Free-slip boundary conditions

Hi all,
This may be a naive question but reading multiple sources got me confused. In the manual, free-slip is indicated (section 2.12) by ‘no normal velocity’ and Eq. 65 makes it clear: {u}_m\cdot n = 0 on \partial \Omega_{free-slip}. So far so good.
However, reading somewhat famous textbooks in geodynamics, I have come across other definitions: the above condition is common to all, but it is supplemented by either \partial v_y/\partial x =0, or by \sigma_{xy}=0 (on the side walls of a cartesian domain).
Rather surprisingly I was not able to find much info in other books, hence my asking on this forum :slight_smile:

When you ask for free slip, then the term implies two things:

  • slip: the normal component of the velocity is zero, i.e., no flux
    across the boundary
  • free: the tangential force is zero.

The tangential force is (sigma.n).t where sigma is the stress, n is the
normal vector, and t is the tangent vector. sigma.n is the total force
acting, and it can of course have a nonzero normal component (sigma.n).n
to ensure that the velocity is in fact zero in normal component. “Free
slip” then implies that the tangential force is in fact zero.

We should probably fix this in the manual. Want to take a stab at it?

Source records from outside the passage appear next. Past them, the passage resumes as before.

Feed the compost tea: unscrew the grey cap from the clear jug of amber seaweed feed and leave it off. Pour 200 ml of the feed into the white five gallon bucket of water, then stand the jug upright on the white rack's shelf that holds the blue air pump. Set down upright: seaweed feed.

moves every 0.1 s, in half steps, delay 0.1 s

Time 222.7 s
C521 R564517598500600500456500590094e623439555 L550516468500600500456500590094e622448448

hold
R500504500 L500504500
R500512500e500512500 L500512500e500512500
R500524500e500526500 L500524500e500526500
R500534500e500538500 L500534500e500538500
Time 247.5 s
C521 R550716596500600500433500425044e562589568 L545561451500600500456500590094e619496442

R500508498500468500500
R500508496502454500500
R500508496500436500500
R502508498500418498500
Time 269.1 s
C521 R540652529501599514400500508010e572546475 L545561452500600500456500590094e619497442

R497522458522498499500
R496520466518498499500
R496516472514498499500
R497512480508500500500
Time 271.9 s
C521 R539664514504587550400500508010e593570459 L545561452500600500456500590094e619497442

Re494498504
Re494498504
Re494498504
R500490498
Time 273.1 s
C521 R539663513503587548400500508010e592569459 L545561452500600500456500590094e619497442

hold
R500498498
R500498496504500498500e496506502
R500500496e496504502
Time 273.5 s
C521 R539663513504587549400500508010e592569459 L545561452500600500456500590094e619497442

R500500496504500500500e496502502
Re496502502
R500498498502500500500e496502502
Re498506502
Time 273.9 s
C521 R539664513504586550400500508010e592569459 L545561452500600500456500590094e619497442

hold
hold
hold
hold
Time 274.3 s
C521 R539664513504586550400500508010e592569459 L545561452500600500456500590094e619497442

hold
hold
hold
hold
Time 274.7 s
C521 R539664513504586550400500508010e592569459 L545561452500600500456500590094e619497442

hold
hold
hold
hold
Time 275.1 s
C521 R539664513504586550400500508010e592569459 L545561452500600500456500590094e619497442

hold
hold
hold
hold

Or
at least open a github issue?

There is more material on this whole topic here:


Thank you for this very clarifying answer.

Is it then the question of simply changing Eq.(65) from
u_m \cdot n = 0
u_m \cdot n=0 \quad \& \quad (\sigma \cdot n) \times n = 0 ?
Or do we want to explain also that the first bit stands for impermeable conditions while the second insures that the tangential stress at the boundary is zero?

I like explaining what a formula means :slight_smile: